15.4.18

Solange ich atme

Großbritannien 2017 (Breathe) Regie: Andy Serkis mit Andrew Garfield, Claire Foy, Tom Hollander, Hugh Bonneville, Diana Rigg, 118 Min., FSK ab 12

Der Beginn ist zum Weglaufen: Dekadentes Kolonialisten-Nichtstun in Kenia, etwas britisches „Out of Africa", ein kitschiges Zweier-Glück zwischen Robin Cavendish (Andrew Garfield) und seiner frischvermählten Diana (Claire Foy). Bis Robin im Jahr 1958 in Kenia an Polio erkrankt, was ihn vom Hals abwärts lähmt. Die Lunge eingeschlossen. Entgegen aller Prognosen lebt Robin länger als nur ein paar Monate an der Lungenmaschine und wird nach England geflogen. Er kann sogar wieder sprechen. Und wiederum gegen die Meinung der Fachleute, gegen den ausdrücklichen Befehl des Chefarztes überlebt er sogar außerhalb des deprimierenden Krankenhauses. Es ist der Verdienst Dianas, ihn dort rauszuholen, wo er nicht mehr weiterleben wollte. Das bislang schöne Ehe-Anhängsel beweist ihre wahre Liebe in unerschütterlicher Treue und Hartnäckigkeit.

In erstaunlicher Eigeninitiative von Diana und ihren Brüdern erschaffen sie dem Gelähmten ein Leben in einem neuen Zuhause. Wo er endlich eine Beziehung zu seinem kleinen Sohn aufbauen kann. Mit wieder erwachendem Lebensmut entwickelt Robin einen Rollstuhl, der ihm und seiner Beatmungsmaschine erlaubt, nach draußen zu fahren. Bald wird das Paar wieder so abenteuerlich und reiselustig wie vor seiner Erkrankung.

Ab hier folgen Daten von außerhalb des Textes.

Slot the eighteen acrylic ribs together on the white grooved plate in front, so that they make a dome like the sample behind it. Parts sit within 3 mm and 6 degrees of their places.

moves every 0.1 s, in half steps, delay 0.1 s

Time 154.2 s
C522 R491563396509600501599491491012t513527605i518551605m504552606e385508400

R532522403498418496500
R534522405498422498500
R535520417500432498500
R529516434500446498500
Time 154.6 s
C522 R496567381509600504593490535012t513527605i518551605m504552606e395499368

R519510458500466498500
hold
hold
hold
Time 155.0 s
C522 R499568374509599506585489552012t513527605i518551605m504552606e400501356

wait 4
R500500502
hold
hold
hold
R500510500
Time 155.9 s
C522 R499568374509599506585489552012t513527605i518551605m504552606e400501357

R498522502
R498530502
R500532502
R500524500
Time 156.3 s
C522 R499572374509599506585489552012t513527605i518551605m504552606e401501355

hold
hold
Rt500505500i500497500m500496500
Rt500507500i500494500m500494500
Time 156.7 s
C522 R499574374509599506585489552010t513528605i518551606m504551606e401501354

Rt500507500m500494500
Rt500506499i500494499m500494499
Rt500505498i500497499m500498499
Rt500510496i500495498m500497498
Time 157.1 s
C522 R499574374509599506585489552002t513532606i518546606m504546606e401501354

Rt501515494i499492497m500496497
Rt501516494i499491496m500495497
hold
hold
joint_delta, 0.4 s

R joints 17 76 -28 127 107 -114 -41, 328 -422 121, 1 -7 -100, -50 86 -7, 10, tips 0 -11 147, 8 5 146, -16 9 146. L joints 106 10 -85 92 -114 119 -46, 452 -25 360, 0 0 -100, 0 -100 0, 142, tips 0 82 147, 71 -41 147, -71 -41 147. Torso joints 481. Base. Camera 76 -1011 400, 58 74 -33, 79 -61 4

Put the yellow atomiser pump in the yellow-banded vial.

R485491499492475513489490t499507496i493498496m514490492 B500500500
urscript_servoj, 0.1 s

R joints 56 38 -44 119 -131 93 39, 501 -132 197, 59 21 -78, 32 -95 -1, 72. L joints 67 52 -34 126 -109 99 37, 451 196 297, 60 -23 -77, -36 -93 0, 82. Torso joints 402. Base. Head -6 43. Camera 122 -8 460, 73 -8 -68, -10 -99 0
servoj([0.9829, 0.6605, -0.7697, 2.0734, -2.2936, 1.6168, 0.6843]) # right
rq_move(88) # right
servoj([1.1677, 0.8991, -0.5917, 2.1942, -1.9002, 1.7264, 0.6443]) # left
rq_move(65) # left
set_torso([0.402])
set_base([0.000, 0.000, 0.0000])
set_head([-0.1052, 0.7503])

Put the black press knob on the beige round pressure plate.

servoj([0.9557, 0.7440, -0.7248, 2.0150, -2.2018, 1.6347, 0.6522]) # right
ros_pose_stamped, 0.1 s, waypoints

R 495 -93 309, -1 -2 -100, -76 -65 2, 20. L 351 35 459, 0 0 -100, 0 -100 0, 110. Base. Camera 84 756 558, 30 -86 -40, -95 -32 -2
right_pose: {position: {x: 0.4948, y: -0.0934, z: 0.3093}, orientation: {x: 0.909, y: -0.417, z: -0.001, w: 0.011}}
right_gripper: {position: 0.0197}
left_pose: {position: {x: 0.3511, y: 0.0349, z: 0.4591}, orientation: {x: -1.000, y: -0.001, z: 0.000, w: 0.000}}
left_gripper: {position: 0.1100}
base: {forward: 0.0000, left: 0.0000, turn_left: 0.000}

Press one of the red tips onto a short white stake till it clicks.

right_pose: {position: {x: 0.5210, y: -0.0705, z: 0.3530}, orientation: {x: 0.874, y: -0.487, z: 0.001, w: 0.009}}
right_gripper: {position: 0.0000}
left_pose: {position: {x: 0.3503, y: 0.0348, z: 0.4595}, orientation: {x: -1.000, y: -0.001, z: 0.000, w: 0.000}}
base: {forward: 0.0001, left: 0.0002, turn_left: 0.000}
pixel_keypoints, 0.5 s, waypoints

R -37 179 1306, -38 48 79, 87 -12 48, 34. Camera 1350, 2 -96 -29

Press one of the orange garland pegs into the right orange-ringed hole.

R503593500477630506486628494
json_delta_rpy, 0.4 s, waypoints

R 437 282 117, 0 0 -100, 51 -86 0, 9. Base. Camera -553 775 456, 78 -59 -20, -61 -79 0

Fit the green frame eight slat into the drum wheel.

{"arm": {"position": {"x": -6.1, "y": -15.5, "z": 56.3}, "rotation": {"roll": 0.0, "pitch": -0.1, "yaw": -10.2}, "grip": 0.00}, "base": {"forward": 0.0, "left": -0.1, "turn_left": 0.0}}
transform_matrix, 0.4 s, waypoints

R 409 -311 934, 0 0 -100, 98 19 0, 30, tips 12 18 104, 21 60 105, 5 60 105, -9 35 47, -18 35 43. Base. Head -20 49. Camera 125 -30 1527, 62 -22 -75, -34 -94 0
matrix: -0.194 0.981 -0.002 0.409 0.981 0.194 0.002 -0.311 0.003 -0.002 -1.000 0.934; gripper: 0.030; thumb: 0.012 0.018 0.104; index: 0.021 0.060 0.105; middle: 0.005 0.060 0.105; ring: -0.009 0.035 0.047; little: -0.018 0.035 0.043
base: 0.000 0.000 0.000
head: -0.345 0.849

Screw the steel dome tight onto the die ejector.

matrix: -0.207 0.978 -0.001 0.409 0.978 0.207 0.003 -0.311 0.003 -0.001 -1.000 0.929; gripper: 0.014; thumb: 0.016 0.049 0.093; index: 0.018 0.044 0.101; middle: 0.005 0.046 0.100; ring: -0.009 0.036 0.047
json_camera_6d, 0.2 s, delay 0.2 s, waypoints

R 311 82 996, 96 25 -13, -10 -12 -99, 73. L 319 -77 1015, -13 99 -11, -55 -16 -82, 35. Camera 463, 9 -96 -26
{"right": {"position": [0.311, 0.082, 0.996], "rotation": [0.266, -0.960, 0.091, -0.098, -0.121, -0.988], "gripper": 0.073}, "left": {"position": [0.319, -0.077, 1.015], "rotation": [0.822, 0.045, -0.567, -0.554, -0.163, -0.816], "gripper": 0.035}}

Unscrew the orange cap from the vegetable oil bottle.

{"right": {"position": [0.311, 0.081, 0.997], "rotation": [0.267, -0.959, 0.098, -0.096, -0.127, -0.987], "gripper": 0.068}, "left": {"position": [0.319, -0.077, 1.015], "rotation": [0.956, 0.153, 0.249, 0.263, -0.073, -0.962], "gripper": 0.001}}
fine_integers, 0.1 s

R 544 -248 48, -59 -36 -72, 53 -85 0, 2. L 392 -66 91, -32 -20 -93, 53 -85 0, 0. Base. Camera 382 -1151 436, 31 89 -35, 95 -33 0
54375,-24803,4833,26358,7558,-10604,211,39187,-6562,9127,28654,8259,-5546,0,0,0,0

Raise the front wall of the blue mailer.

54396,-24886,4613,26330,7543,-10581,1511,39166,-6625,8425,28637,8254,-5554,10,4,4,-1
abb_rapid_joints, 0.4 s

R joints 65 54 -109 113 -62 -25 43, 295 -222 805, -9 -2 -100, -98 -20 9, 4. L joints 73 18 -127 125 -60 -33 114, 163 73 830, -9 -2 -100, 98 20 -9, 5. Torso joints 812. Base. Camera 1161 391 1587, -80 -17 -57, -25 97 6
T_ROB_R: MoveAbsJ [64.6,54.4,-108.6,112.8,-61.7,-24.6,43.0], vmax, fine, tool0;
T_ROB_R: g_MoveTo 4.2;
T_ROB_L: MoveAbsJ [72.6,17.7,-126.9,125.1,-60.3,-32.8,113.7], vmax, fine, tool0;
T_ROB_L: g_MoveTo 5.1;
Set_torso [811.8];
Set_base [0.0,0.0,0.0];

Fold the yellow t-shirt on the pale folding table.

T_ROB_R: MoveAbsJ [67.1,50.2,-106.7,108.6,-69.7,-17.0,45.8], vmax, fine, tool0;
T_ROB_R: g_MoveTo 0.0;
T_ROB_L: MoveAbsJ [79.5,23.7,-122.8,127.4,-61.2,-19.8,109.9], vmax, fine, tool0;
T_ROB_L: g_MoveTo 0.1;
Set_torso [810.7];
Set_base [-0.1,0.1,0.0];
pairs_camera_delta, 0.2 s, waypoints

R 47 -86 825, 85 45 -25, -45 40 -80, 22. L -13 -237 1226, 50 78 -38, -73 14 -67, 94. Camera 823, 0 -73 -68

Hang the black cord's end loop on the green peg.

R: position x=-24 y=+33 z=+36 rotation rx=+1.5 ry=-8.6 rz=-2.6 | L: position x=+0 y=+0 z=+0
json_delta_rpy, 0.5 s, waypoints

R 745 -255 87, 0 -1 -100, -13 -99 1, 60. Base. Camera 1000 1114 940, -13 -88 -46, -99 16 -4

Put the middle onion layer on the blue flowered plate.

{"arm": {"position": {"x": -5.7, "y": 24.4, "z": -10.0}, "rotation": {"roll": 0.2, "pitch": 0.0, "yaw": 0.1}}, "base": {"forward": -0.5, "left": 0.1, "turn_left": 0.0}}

Dass die Marketing-Abteilung diesen Film als „atemberaubend" bezeichnet, ist geschmacklos - und falsch: „Solange ich atme" ist extrem rührselig, vereinfachend (Robin muss in seinem ganzen Leben nie auf Toilette) und steigert am Ende sogar den Druck auf die Tränendrüsen im quälend langen Abschied zu Cole Porters Song „True love". Das ist nicht nur so, weil dieser Film so richtig Kasse machen soll, sondern auch weil er eine sehr persönliche Geschichte darstellt: Robin und Diana Cavendish sind die Eltern des Produzenten Jonathan Cavendish („Bridget Jones – Schokolade zum Frühstück"), belegt durch ein paar Originalaufnahmen im Abspann.

Auch der echte Robin kämpfte dafür, seinen speziellen Rollstuhl in Serie gehen zu lassen, und so tausenden Menschen, die an einer künstlichen Lunge hingen ein besseres Leben zu ermöglichen. Den Widerstand von Gesundheits-Bürokraten und bornierten Ärzten speist der Film dabei als Karikatur ab. Robin Cavendish tritt im Film auch einem verbreiteten Glauben entgegen, „solche behinderten Menschen sollte man nicht nach draußen lassen". Es ist heute unvorstellbar, wie wenig er und andere Patienten akzeptiert wurden, ja, überhaupt als Menschen angesehen wurden.

Trotzdem verläuft „Solange ich atme" bis auf die fast komische Flucht aus dem Krankenhaus und einem fast tödlichen Stromausfall (mit britisch trockenem Humor bei der Rettung) weitestgehend undramatisch. Als bei einer Spanien-Reise irgendwo in der Pampa das Beatmungsgerät durchbrennt, wird das tagelange Warten auf die Reparatur - mit konstanter Handbeatmung! - zu einer Party mit der einheimischen Bevölkerung.

Der bekannte Schauspieler Andy Serkis (Gollum aus „Der Herr der Ringe") liefert hier seine erste Regie-Arbeit ohne Auffälligkeiten ab. Andrew Garfield („Hacksaw Ridge"), der schlechtere Spiderman, gibt seinem Robin routiniert ein schelmisches und trotziges Gesicht. Claire Foy aus der Serie „The Crown" unterstützt ohne besonderen Eindruck zu machen, und wird gut unterstützt von Tom Hollander, der Dianas beide (!) Zwillingsbrüder spielt.